Economists also have a tendency to lack practitioner thinking, misunderstand or grossly average actor motives, and more generally like to model every actor as an optimization problem, which rarely reflect real world scenarios.
All in all, I'm not really putting any weight on what economists models could predict of the future, though I think they have value in explaining the dynamics of past events.
Economists have been predicting for years that the Japanese economy would crash due to "debt". Hasn't happened. So maybe, just maybe, the model being used by these economists is wrong, which implies that they do not understand--or are misrepresenting--how the economies of currency-issuing countries actually work. In any other scientific field this would be damaging to the branch of science involved. But not orthodox economics. It just keeps on keeping on.
* https://content.time.com/time/covers/0,16641,19720313,00.htm...
From 1972.
Maybe this time it will matter?
https://youtu.be/beuseJ0Wm3M
* https://www.aei.org/research-products/book/fiscal-and-genera...
Maybe he's finally right twenty years later?
Feels like we’ve passed the point where debt is just a background worry. If the models can’t even handle where we’re at now, maybe the risks are way closer than we’d like to think.
Want to screw with an Economist? Ask them for a model that can keep the Vatican afloat for a thousand years through empires/nations/banks/currencies collapsing.
Same for a model crashing.
Different thing is if it showed that repayment is inpossible.
The article mentions a ery important subject, but quality is low.
https://en.wikipedia.org/wiki/Reification_(fallacy)
It is interesting that the complaint is that the model would not converge. Convergence might be a nice property to have or desire, but simple systems don't necessarily converge. For instance ecosystems are chaotic.

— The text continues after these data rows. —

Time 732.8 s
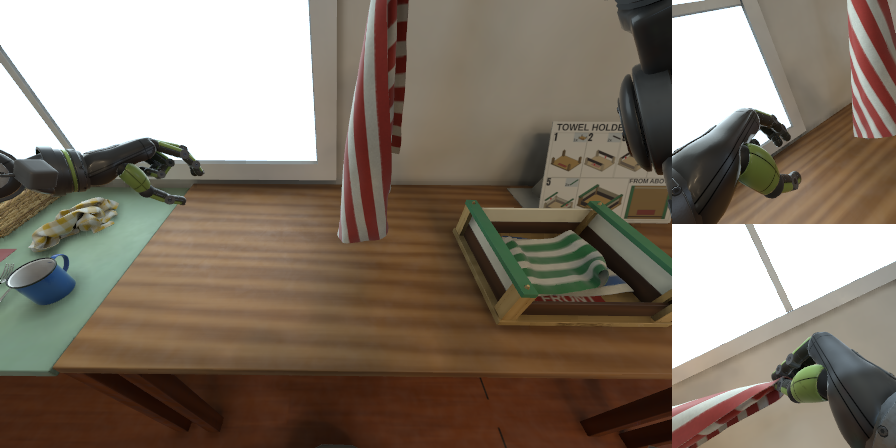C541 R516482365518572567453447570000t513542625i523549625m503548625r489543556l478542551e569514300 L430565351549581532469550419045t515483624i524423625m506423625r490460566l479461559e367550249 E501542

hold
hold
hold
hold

I'm lazy, so ... over to the LLM:
This Hacker News thread expresses deep skepticism about macroeconomics, portraying it as unpredictable, overly influenced by perception, and possibly aligned with elite interests. While these critiques aren’t baseless—macroeconomic models often struggle with forecasting and can embed optimistic assumptions—they miss the broader point: macroeconomics remains essential and useful, especially when viewed as a tool rather than a crystal ball.

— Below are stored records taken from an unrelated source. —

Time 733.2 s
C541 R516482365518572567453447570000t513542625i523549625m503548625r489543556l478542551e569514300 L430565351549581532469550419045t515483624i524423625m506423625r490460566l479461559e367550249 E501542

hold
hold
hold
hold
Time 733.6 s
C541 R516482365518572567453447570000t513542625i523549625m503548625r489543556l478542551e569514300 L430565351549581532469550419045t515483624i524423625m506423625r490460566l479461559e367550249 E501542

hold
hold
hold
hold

Arguing for the Usefulness of Economics (especially Macroeconomics):
It provides a framework to understand complex systems Macroeconomics helps us make sense of national and global phenomena—like inflation, unemployment, growth, and inequality. It gives policymakers and the public a structured way to evaluate cause and effect. Without it, decisions would be made blindly or based purely on ideology.
Policy decisions are informed by macroeconomic tools:
Central banks use economic models to set interest rates. Governments use them to forecast tax revenue, structure stimulus packages, and plan budgets. While models aren’t perfect, they are better than flying without instruments—especially in crises like the 2008 financial crash or the 2020 pandemic.
Imperfect models still guide effective responses
Critics rightly point out that models don’t always converge or predict turning points. But the weather forecast analogy applies: we don’t expect perfect predictions, yet forecasts still help us prepare. Similarly, macroeconomic insights helped avoid depression in 2008–09, guide inflation control today, and shape climate and industrial policy.
Economics evolves and improves:
Like any social science, macroeconomics adapts. New models increasingly incorporate behavioral insights, inequality, financial instability, and even ecological limits—areas previously overlooked. The discipline is far from static, and many economists are leading critics of outdated assumptions.
Bottom Line: Yes, macroeconomics has limits—especially when models are treated as gospel rather than guidance. But dismissing it entirely because of its imperfections is like discarding medicine because not every patient gets better. Used critically and responsibly, macroeconomics helps societies navigate complexity, make informed choices, and anticipate risks—even when the future remains uncertain.